15- Liberdade, progresso, "democracia", paz e justiça social são processos interligados.
Todos estes processos são independentes um dos outros.
Podemos afirmar que na URSS havia (uma espécie de) democracia - os sovietes e demais instituições eleitas pelos cidadãos - e havia progresso, estavam previstas na Constituição as primeiras grandes medidas de justiça social, mas não havia liberdade para os cidadãos se associarem livremente e constituírem novos partidos, ou deterem propriedade privada, etc.
O mesmo se pode afirmar da França Jacobina, e algo semelhante se poderá dizer dos estados de Cuba e Venezuela.
Numa perfeita sociedade democrática, onde o sistema parlamentar democrático funcione exemplarmente, é necessário que a sociedade civil seja uma sociedade empenhada e alerta, pronta a mobilizar-se para os propósitos a atender, e assim seguir os líderes das facções políticas que atraiam de forma mais convincente as paixões das Massas.
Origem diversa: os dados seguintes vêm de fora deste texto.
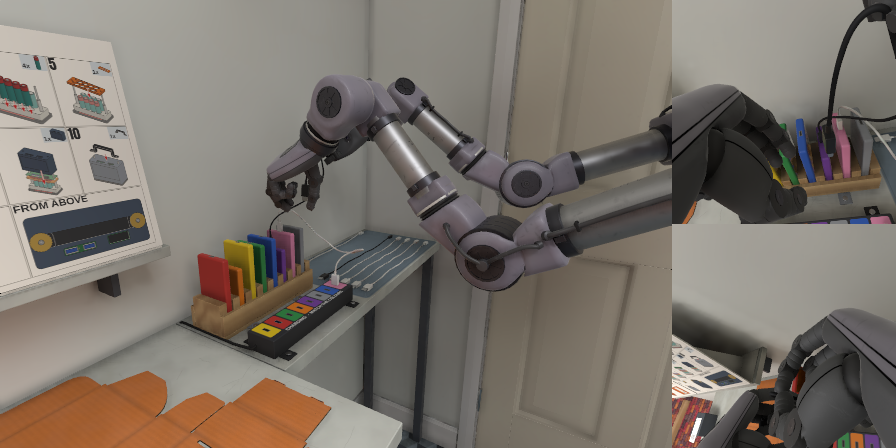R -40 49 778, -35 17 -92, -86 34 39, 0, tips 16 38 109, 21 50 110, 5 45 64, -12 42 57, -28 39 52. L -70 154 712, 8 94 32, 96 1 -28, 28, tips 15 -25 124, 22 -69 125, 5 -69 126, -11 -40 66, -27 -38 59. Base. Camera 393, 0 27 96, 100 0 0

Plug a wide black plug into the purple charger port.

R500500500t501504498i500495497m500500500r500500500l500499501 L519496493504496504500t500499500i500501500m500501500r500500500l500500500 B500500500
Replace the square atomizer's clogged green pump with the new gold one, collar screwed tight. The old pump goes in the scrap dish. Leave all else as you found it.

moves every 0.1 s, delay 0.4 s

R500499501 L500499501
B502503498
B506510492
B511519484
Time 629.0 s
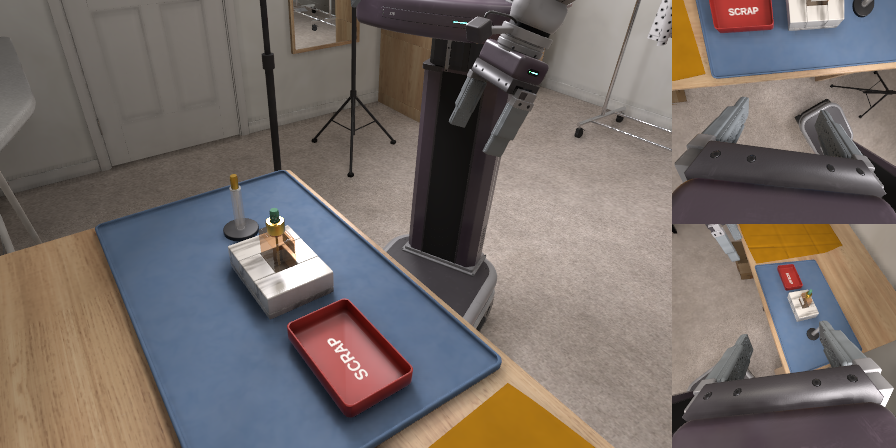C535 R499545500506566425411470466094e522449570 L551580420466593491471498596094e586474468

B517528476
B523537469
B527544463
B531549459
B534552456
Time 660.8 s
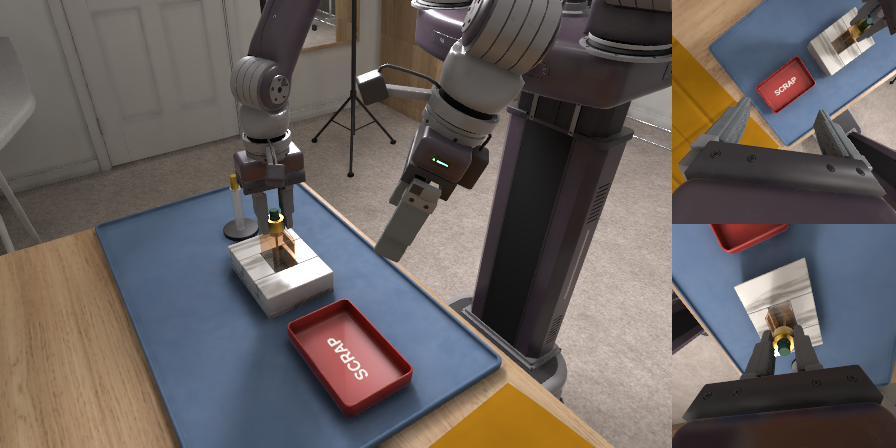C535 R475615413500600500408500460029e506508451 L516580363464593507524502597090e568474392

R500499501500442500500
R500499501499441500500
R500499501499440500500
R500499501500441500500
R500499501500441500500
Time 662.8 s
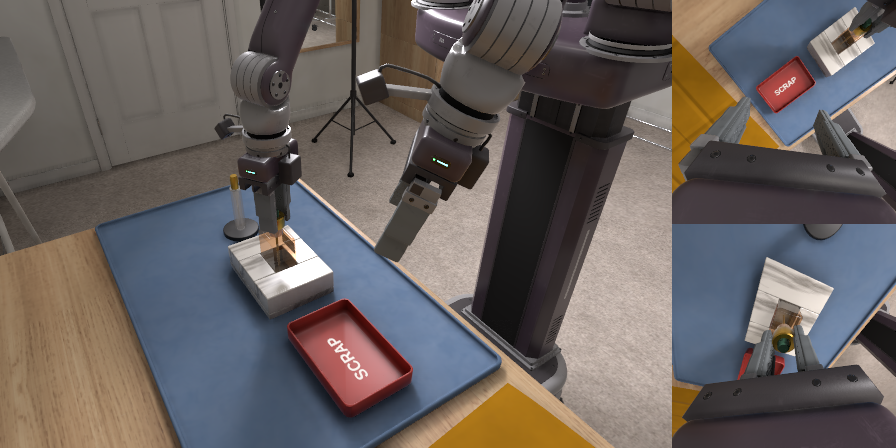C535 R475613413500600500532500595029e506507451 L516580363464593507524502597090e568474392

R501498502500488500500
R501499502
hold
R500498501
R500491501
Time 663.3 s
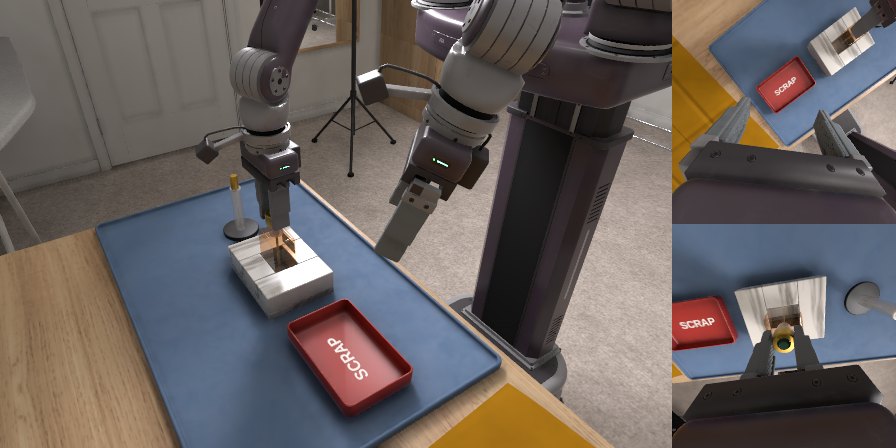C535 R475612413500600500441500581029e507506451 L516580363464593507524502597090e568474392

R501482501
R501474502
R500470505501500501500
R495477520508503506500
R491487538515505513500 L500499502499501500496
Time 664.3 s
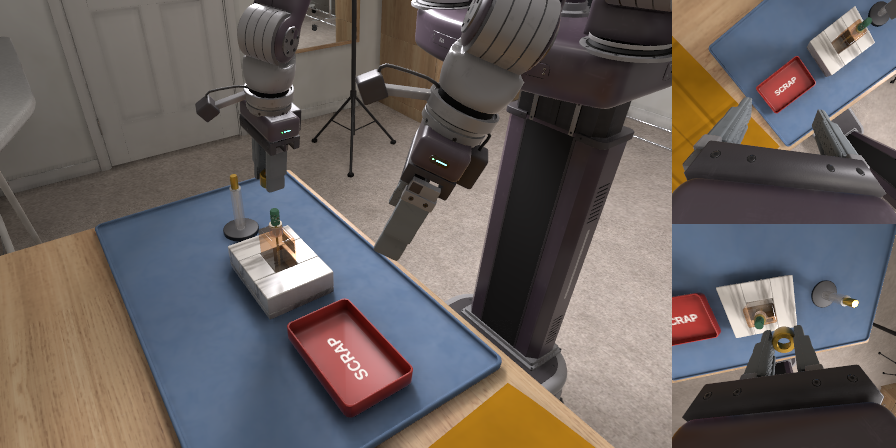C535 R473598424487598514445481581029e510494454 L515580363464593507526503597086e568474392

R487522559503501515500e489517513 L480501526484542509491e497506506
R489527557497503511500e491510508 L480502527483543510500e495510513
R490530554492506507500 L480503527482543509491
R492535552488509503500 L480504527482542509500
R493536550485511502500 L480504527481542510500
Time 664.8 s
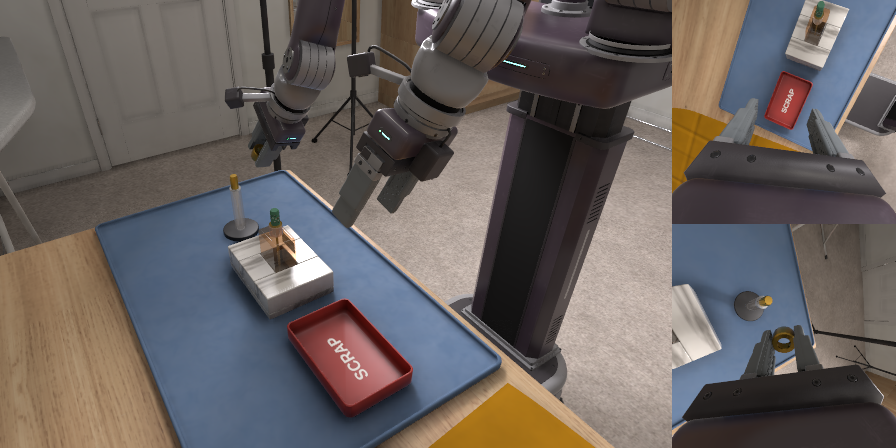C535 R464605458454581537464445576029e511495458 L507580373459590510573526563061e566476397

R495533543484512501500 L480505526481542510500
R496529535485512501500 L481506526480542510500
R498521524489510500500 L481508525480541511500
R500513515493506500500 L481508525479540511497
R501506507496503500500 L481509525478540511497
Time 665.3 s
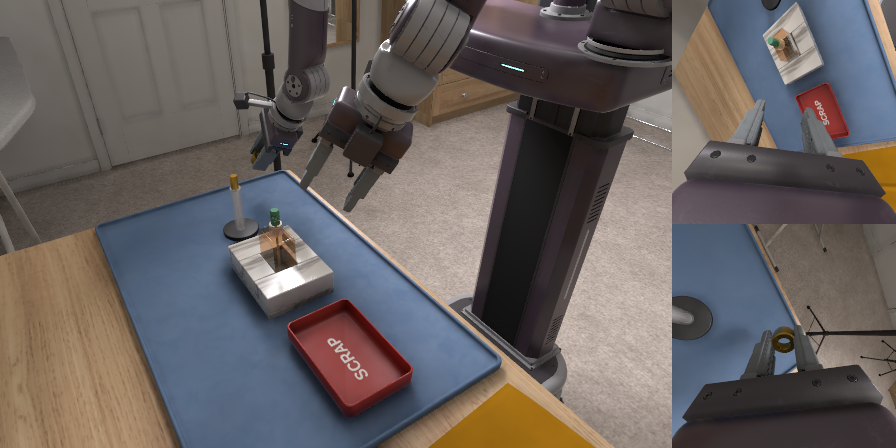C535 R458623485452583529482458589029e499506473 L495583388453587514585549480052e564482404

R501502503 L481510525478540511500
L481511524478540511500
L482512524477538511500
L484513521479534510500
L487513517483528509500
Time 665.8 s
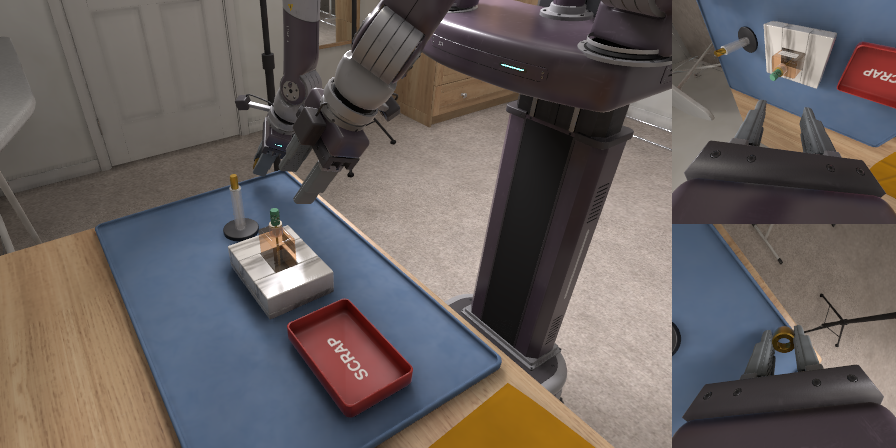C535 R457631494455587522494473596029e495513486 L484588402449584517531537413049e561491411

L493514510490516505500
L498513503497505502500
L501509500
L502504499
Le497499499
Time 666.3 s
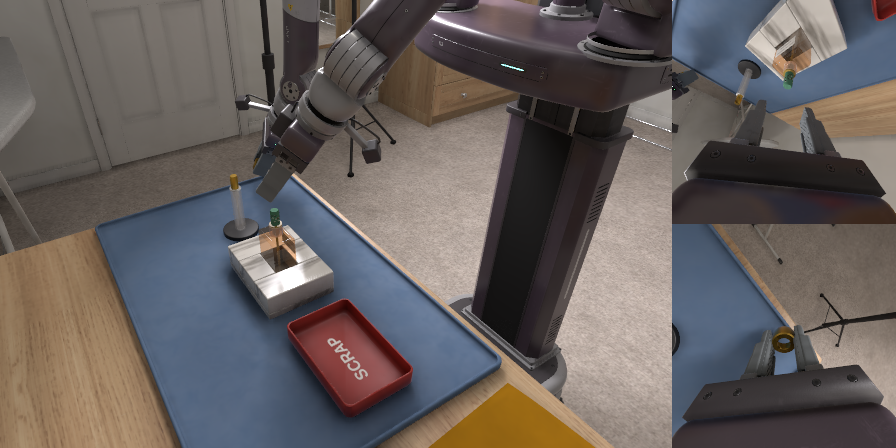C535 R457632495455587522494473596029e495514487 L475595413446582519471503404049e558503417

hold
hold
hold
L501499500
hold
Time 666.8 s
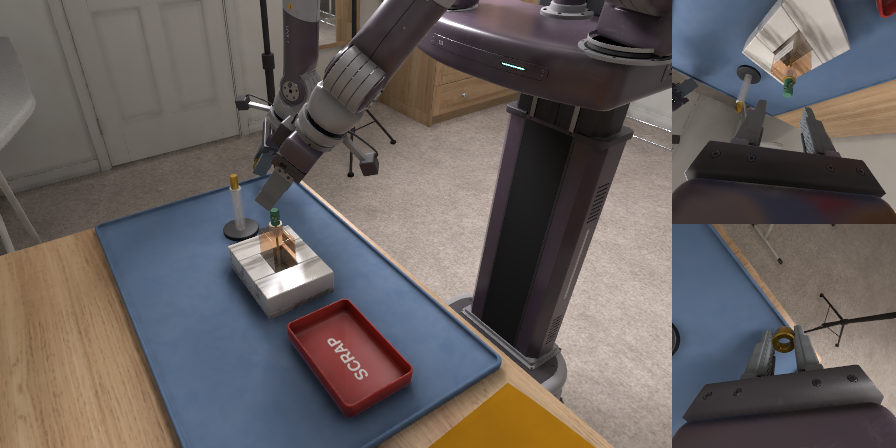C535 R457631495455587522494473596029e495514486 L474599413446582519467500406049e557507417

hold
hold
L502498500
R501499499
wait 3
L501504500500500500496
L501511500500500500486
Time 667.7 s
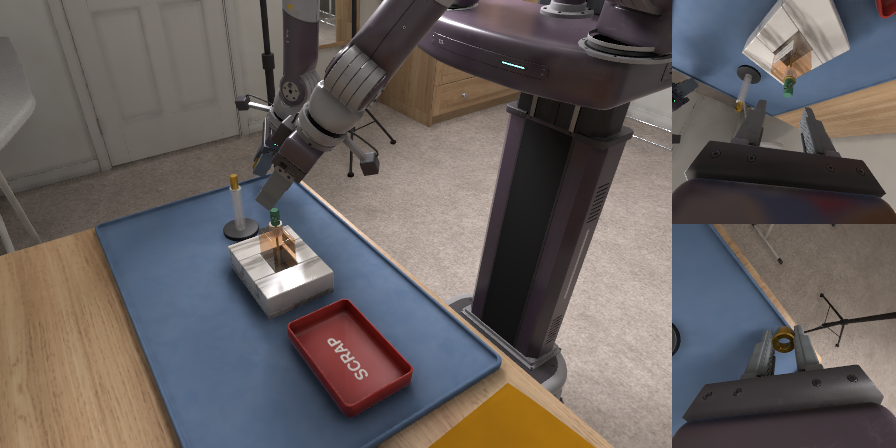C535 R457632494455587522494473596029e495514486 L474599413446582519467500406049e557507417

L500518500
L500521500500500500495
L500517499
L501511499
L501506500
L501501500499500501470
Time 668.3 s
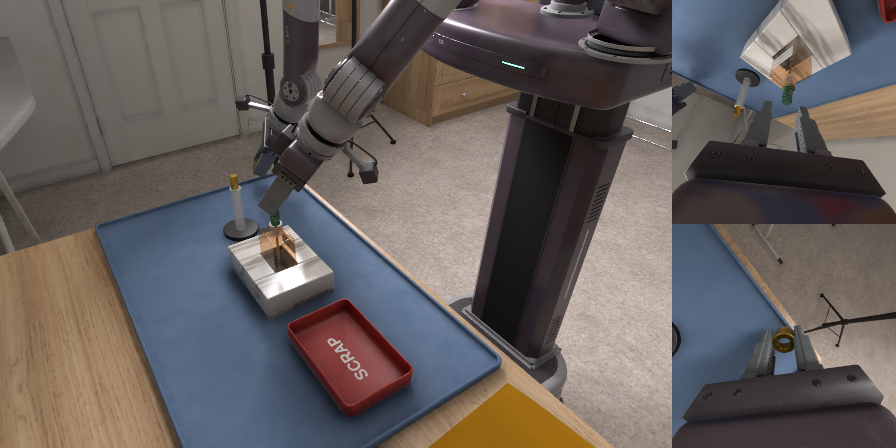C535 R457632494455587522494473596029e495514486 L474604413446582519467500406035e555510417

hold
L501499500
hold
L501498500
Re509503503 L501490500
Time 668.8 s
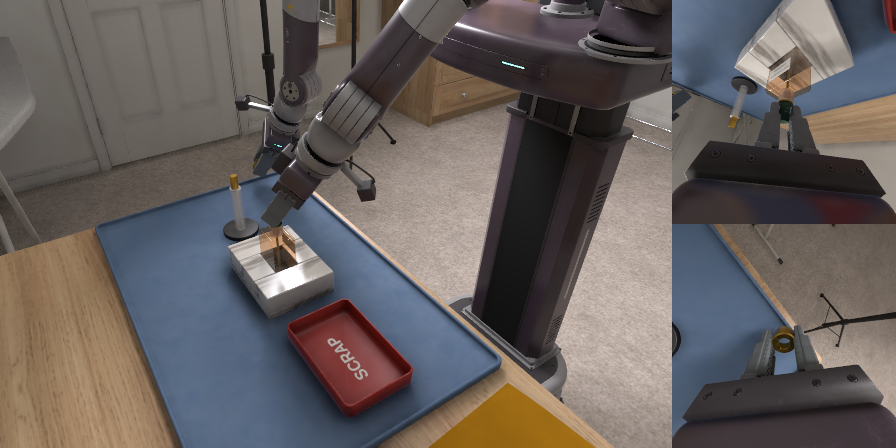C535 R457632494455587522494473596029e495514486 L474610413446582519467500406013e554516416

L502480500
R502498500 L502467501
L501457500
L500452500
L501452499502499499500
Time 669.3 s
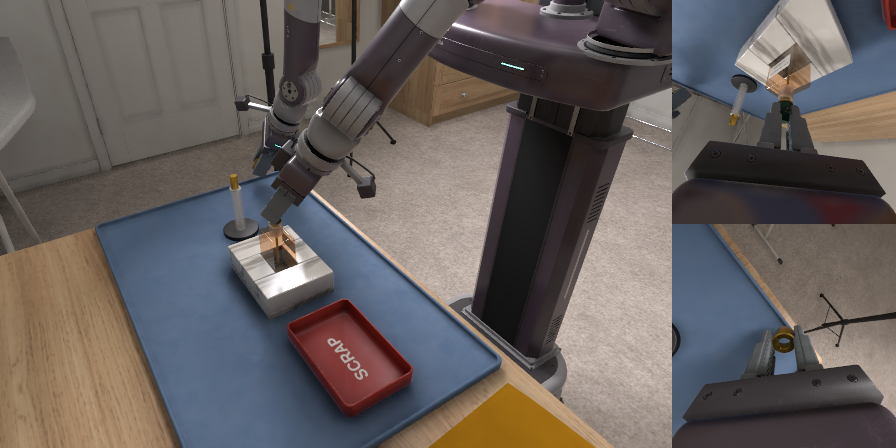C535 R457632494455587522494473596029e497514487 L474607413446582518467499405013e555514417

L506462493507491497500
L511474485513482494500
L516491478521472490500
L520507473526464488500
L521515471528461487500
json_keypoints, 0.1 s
De salientar que, nesta sociedade democrática, está obviamente presente a necessidade de todas as sociedades pela Unidade e Estabilidade. Sendo que estas estão dependentes da regra da maioria, a sociedade democrática veria com maus olhos factores de discórdia e não-conformistas. Tal seria (e é) visto como tentativa de dificultar a tarefa de governar de acordo com a "Vontade Geral". A minoria inconformista estaria a cometer o erro de se colocar no lado da vedação mais despovoado da quinta do Rei Demos.
É importante que um país se governe de forma a que as populações sejam ouvidas no acto de legislar ou administrar.
No entanto, Governo Representativo não quer dizer, obrigatoriamente, Majority Rule. O sistema americano assim o prova.
Por isso o sistema americano será melhor classificado como republicano do que democrático.
Democracia não quer dizer Liberdade, ou Direito à Propriedade, ou à Saúde, ou à Segurança Social, etc.
A discussão democrática legítima, aquela que é feita sem coerção física e segundo um conjunto de regras próprias de uma civilização (supostamente) avançada e de um Estado de Direito, limita-se a procurar uma solução que seja do agrado à Maioria das pessoas envolvidas nela.
Quem defende a Democracia alega que há uma necessidade de Educação da população para conseguir que esta não caia no erro de eleger líderes incompetentes ou decidir questões que são moralmente erradas ou prejudiciais para as suas comunidades e, claro, para elas próprias.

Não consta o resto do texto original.